I guess the news of the weekend was that yesterday I began formally composing the Beatles book. I'll have at least one chapter ready to show this week to this person at Da Capo who will be taking a look. I could say that I was born to write it, but you can't really say that unless it's true about one thing above all, and it would imply I was not born to write "Girls of the Nimbus" or whatever else. With me, once begun means mostly done. I have myriad aims with this book, but these are three of them: 1. For it to be the most knowledgeable Beatles book there is. 2. To change--in a positive way--how people hear and look at the Beatles. 3. To have a work of art that stands on its own, too.


Tomorrow will be book today. I will be ensconced in four books at once and it will be a long day.


Yesterday I walked eight miles after working on the Beatles book, and then I ran the rest of the stairs at Summit Way that I had mentioned earlier, but only twice. As it turns out, there are 210 of them. I learned that they rise to 260 feet above sea level, going up the side of what is called Corey Hill. I've staked out this hill as a gym. It's a six mile walk to get there, and I can run the stairs on one side, and run up the hill on the other.


As with my Twitter and Facebook pages where I post interesting items and no one follows or cares because no one likes anything interesting, I have an Instagram page where different things go and no one sees them, like this photo of the stairs from over 100 years ago. I put up mostly different content from place to place. But it doesn't matter. Still, it's a cool photo. The very bottom of the photo is where the C line T tracks now are. The far right is just outside Coolidge Corner. Can you spot the person in the photo? What were they up to on this day? Were they just taking a walk? Was it very early and that's why no one else is out? Did something happen that gave them a greater need to take this stroll? Could they have imagined that someone a century later could be looking at them in that very moment and wondering what was going through their head? Did they fight in WWI? Had they read William Dean Howells's The Rise of Silas Lapham which was set in this very area and one of whose main characters was named Tom Corey?
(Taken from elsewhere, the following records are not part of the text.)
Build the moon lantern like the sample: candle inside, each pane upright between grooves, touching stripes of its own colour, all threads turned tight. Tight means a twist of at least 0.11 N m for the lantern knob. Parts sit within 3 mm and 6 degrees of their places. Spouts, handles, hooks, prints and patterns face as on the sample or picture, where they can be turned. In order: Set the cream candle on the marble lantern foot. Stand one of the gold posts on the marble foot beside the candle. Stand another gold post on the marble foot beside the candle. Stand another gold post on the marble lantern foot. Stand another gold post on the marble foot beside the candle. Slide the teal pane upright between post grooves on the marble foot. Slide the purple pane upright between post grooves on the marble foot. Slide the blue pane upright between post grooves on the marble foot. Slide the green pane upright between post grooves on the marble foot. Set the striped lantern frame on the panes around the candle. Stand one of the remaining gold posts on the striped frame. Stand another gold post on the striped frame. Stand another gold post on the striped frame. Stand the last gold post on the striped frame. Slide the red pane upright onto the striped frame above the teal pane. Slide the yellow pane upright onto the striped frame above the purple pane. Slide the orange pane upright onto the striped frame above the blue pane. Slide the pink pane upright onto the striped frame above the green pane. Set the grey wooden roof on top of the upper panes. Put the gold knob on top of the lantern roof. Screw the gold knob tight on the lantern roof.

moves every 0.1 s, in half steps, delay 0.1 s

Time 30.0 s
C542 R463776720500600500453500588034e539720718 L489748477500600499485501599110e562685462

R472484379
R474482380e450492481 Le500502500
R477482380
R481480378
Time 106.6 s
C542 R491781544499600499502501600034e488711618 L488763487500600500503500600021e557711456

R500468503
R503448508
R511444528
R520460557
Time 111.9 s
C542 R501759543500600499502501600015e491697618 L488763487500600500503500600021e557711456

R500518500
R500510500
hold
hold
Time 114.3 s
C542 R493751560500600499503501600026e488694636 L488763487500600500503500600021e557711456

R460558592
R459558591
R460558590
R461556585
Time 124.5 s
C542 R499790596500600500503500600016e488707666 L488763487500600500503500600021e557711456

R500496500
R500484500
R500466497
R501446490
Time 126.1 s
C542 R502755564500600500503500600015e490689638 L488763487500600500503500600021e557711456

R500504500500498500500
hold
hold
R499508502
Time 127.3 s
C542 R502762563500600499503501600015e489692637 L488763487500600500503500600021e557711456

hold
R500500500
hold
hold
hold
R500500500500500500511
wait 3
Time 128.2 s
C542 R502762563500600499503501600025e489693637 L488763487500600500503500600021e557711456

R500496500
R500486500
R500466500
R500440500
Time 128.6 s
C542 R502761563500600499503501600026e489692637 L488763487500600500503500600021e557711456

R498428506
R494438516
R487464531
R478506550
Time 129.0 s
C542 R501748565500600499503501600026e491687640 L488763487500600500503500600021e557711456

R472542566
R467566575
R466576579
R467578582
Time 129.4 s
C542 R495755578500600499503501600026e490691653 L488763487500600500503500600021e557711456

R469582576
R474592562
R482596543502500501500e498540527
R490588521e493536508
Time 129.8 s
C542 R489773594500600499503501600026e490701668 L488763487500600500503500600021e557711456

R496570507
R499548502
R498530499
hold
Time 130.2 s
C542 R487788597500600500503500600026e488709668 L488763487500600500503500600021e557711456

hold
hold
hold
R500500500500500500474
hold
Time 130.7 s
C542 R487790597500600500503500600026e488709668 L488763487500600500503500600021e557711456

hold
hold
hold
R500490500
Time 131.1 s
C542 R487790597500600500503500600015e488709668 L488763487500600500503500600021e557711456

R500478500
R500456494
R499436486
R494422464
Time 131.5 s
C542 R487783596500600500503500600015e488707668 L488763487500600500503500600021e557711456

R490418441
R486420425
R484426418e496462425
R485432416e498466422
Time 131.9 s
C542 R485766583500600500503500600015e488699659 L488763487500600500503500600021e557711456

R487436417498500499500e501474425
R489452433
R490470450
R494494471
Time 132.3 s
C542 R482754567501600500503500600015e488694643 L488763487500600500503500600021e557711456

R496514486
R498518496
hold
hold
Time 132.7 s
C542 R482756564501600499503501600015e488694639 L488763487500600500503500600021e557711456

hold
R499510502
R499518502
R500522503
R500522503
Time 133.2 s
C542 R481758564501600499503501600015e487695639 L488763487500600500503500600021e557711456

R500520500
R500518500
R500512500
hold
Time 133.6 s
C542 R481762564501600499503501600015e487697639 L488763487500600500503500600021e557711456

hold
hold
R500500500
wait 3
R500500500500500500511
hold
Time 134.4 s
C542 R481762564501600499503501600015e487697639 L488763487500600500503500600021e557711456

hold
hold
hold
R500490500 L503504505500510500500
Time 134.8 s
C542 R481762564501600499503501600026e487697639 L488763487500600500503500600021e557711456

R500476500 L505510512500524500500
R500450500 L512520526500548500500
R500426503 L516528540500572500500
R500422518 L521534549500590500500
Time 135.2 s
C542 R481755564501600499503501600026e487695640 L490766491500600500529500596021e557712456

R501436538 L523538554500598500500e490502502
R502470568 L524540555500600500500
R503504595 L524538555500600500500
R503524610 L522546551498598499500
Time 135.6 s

Upon returning to the North End, I walked another three miles, though it had started to rain. What I say to myself is, "Okay, you have a lot to withstand, these people want you dead, don't give in, every extra three miles is something for the heart, and the heart being strong enough to handle the stress, come on, let's go." It's miserable, man. It's like drill camp for surviving hell. And it never lets up. Believe me, you're so conscious of that as you're totally alone, despised, miserable, with no quality of life, nothing to ever look forward to. I'm walking, there's no one out, I'm soaked to the skin, it's raw, and I'm doing this because of what publishing is and all of the people in it against me. This is what I have to do. After creating constantly. While they're sitting there in nice places, having everything handed to them, with no accountability for anything they want to do, no matter how base or wrong.


Those are lonely bloody walks. I mean, it's all lonely. At the same time, you're also conscious that because this is who you are, and that you constantly create, that there has never been an artist like you, that you produce a lifetime of art every week, that you fight and keep going, that you get better, also and always increases that hate, if it were even possible. So what do you do? Sit back and wait to die in poverty and anonymity? Because you were the best there was? I think the best there ever was can only try. And always get better. And eventually, the solution comes. This is something in which I have to try to have faith.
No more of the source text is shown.